Home > Events > CLIP colloquium: Nathan Schneider (Georgetown)

CLIP colloquium: Nathan Schneider (Georgetown)

Time: 
Wednesday, September 21, 2016 - 11:00 AM to 12:00 PM
Location: 
3258 AV Williams Bldg

The Ins and Outs of Preposition Semantics: Challenges of Coverage and Cross-linguistic Adequacy

In most accounts of semantics, prepositions fly under the radar. I will argue that they should instead be put front and center given their crucial status as linkers of meaning—whether for spatial and temporal relations, for predicate-driven roles, or in special constructions. To that end, we have sought to characterize semantic functions expressed by prepositions in English, and similar markers in other languages. One central challenge is coverage: in order to comprehensively annotate prepositions in a corpus, we have found it necessary to develop and document a rich hierarchy of semantic functions (Srikumar & Roth 2013; Schneider et al. 2015, 2016). Another central challenge is cross-linguistic adequacy: we see that certain functions are expressed with adpositions in some languages but not others, and languages differ in how functions are grouped under each adposition (making them especially difficult for second language learners and machine translation systems). We have released an English corpus comprehensively annotated with preposition functions (http://tiny.cc/prepwiki), and are currently annotating parallel text in Korean, Hindi, and Hebrew to investigate cross-linguistic similarities and differences with respect to adposition/case semantics.

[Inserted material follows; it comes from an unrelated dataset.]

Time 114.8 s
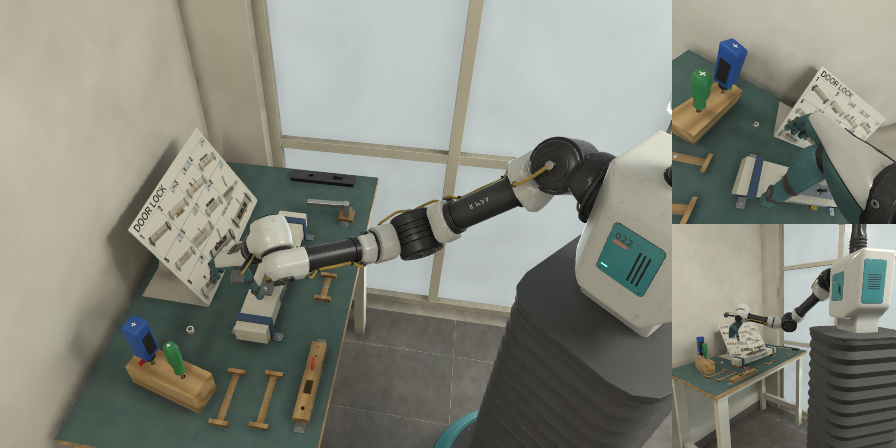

This is joint work with Vivek Srikumar, Jena Hwang, Archna Bhatia, Na-Rae Han, Meredith Green, Abhijit Suresh, Kathryn Conger, Tim O’Gorman, and Martha Palmer.

Bio

Nathan Schneider is an annotation schemer and computational modeler for natural language. As Assistant Professor of Linguistics and Computer Science at Georgetown University, he looks for synergies between practical language technologies and the scientific study of language. He specializes in broad-coverage semantic analysis: designing linguistic meaning representations, annotating them in corpora, and automating them with statistical natural language processing techniques. A central focus in this research is the nexus between grammar and lexicon as manifested in multiword expressions and adpositions/case markers. He has inhabited UC Berkeley (BA in Computer Science and Linguistics), Carnegie Mellon University (Ph.D. in Language Technologies), and the University of Edinburgh (postdoc). Now a Hoya, he continues to play with data and algorithms for linguistic meaning.